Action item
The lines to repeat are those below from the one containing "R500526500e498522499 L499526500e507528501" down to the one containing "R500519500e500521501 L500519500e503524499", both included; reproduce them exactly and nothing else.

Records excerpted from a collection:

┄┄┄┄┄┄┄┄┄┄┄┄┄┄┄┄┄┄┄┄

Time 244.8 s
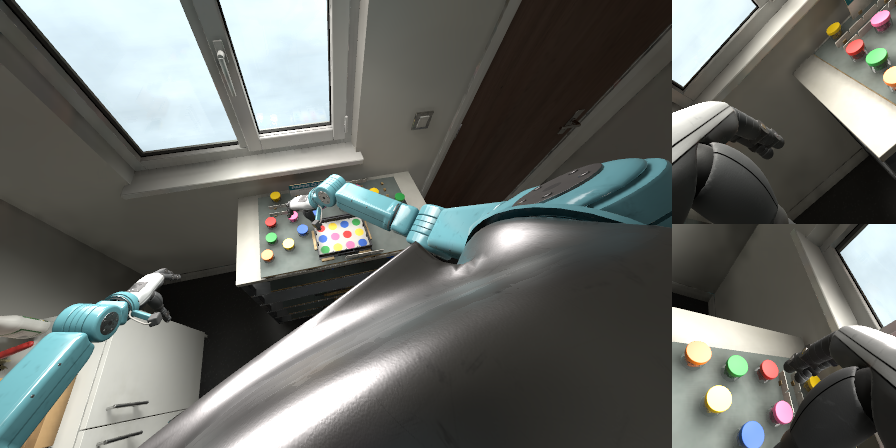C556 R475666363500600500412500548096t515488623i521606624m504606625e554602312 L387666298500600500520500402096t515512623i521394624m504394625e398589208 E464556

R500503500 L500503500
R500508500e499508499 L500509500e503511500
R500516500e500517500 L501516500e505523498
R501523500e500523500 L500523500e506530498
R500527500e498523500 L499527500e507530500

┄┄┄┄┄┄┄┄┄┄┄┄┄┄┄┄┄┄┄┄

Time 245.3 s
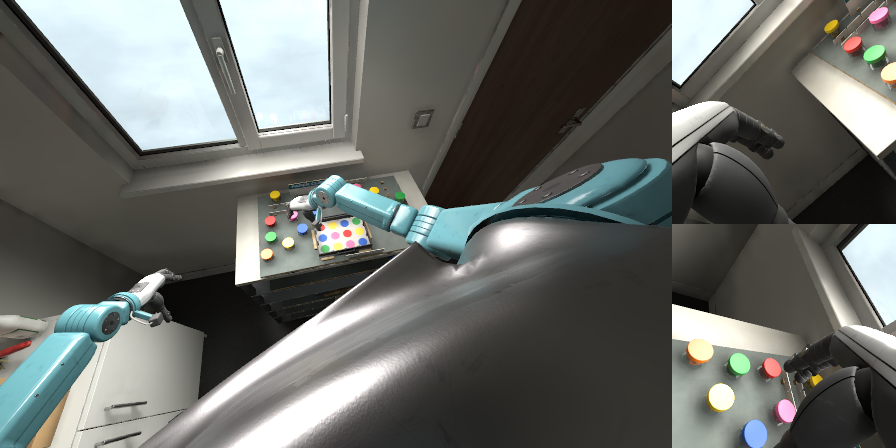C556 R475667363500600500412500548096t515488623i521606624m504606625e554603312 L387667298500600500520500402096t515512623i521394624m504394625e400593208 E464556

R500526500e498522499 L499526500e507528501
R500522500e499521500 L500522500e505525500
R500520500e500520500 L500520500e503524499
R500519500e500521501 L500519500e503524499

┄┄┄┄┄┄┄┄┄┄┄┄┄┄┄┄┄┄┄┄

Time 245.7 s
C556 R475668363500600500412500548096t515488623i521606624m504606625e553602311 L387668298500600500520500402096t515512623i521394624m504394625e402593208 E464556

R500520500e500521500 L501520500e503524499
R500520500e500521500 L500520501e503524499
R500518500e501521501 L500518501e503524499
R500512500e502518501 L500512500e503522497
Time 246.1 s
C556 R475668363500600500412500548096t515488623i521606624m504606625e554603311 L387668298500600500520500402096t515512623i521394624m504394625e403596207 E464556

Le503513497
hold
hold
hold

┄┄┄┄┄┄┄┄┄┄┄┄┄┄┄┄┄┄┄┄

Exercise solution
R500526500e498522499 L499526500e507528501
R500522500e499521500 L500522500e505525500
R500520500e500520500 L500520500e503524499
R500519500e500521501 L500519500e503524499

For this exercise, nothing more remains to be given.